Drawings by acclaimed Sussex-based artist Jonathan Newdick are being shown during November at Kevis House Gallery in Petworth. The exhibition opens on Saturday 1 November and runs through to 29 November 2014.

Jonathan Newdick’s pictures are drawn in pencil and in ink, in a detailed and yet sparse style. The pictures in this show are studies of rural buildings and trees of West Sussex. The drawings are made outdoors, often in stormy weather.

Most of locations are around to Petworth, where Newdick lives and works in a rural location close to the River Rother.

Newdick explains the philosophy behind his work as follows:

Trees, buildings, the land. Each is inevitably connected to the other. It is a connection that goes far further than roots and foundations. There is a tangling of rocks and clay and fibres, but each of these is ultimately impermanent, even the rocks. My pictures ask people to look at things seemingly solid and here for ever, and know that they are not.

The pictures in this show are a natural progression from those drawn for his 2012 book Out of Time?, which focussed solely on buildings.

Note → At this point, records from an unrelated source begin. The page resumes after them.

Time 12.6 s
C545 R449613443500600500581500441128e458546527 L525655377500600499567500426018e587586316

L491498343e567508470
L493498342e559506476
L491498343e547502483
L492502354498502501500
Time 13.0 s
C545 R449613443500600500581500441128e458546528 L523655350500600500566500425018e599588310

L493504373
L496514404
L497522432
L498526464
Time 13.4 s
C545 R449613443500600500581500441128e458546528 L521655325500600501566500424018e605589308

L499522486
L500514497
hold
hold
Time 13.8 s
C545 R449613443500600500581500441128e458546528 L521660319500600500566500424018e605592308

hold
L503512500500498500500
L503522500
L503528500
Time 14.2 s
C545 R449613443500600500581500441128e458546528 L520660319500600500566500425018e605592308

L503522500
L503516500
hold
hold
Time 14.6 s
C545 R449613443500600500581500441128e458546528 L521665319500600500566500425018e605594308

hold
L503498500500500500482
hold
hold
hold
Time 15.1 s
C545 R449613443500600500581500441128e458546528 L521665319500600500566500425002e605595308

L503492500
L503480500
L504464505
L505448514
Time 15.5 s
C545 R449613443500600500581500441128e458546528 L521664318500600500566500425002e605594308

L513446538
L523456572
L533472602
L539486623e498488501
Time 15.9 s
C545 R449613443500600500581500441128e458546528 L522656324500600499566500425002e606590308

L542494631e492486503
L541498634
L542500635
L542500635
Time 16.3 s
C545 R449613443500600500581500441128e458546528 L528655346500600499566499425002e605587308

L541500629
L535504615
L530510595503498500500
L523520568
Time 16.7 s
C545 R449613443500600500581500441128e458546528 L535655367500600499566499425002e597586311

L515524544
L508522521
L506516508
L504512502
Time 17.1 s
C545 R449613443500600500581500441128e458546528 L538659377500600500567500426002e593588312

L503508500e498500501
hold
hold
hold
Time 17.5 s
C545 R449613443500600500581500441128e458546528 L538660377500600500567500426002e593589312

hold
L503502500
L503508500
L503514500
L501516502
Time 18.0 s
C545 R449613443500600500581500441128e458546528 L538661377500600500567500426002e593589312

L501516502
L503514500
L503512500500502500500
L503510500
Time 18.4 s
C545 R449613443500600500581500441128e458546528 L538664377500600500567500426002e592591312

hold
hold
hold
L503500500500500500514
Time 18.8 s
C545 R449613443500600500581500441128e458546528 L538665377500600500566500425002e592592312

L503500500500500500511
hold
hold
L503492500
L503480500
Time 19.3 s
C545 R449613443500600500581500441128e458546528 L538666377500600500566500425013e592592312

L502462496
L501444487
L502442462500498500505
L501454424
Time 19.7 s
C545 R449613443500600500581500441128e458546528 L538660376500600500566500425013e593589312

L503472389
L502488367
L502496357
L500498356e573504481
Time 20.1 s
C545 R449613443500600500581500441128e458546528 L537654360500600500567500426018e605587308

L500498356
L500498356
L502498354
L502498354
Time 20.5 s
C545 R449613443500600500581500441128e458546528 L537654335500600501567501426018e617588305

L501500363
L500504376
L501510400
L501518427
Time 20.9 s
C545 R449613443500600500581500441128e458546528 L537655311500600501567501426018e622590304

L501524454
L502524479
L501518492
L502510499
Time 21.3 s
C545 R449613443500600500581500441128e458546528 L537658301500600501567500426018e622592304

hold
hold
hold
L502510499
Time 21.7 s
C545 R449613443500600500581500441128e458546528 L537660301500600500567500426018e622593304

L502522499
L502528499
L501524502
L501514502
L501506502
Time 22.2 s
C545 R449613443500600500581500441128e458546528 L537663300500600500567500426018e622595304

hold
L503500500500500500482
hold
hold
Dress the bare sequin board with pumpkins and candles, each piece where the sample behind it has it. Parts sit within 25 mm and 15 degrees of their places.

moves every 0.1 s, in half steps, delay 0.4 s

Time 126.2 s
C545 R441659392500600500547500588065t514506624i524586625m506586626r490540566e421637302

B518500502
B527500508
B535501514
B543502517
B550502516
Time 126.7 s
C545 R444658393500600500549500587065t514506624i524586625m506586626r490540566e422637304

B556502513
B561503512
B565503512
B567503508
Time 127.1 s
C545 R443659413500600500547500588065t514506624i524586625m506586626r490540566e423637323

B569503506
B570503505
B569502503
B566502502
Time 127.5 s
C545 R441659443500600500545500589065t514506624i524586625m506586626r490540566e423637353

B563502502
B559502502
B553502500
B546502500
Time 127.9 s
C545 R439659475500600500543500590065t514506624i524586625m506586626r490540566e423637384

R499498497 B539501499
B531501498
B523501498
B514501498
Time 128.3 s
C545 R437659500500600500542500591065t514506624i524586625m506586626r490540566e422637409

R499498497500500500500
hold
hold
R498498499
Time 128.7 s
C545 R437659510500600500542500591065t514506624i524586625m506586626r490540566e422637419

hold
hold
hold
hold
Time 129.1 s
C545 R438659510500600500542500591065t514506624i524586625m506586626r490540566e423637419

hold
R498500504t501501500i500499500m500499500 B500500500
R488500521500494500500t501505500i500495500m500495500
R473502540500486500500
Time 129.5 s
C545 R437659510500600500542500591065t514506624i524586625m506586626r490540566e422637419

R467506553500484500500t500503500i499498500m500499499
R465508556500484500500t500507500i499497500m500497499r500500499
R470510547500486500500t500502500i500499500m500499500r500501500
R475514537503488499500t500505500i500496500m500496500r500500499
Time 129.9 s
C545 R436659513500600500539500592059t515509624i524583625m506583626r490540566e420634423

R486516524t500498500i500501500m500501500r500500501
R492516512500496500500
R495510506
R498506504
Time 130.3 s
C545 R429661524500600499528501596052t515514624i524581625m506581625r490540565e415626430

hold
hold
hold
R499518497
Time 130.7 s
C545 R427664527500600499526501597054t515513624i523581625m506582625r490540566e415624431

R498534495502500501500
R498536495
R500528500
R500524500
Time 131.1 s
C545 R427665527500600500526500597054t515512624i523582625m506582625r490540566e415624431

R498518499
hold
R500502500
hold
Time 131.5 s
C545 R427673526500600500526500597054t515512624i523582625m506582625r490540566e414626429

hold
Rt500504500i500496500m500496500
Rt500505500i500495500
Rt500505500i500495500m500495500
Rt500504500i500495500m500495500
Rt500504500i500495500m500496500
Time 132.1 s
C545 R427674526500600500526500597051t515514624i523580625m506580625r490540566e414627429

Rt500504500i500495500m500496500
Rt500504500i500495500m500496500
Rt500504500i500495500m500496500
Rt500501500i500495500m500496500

Andrew Loukes, the Curator of Collections and Exhibitions for the National Trust at Petworth House, and formerly Curator of Fine Art at Manchester Art Gallery, says:

Jonathan Newdick is an artist who deserves to be better known. All of Newdick’s work blends an obvious technical ability with an intelligent insight into his subject matter. Unsurprisingly, he is someone with an informed interest in the great artists who have trodden his patch - Turner and Constable - yet his drawing style is uniquely his own. Like his major forebears, though, he is a thoughtful interpreter of landscape, with the passing of time emerging as a consistent theme in his work. He is an artist whose work is both instantly engaging and resonant with meaning.

Prices for the pictures are from £500 - £700.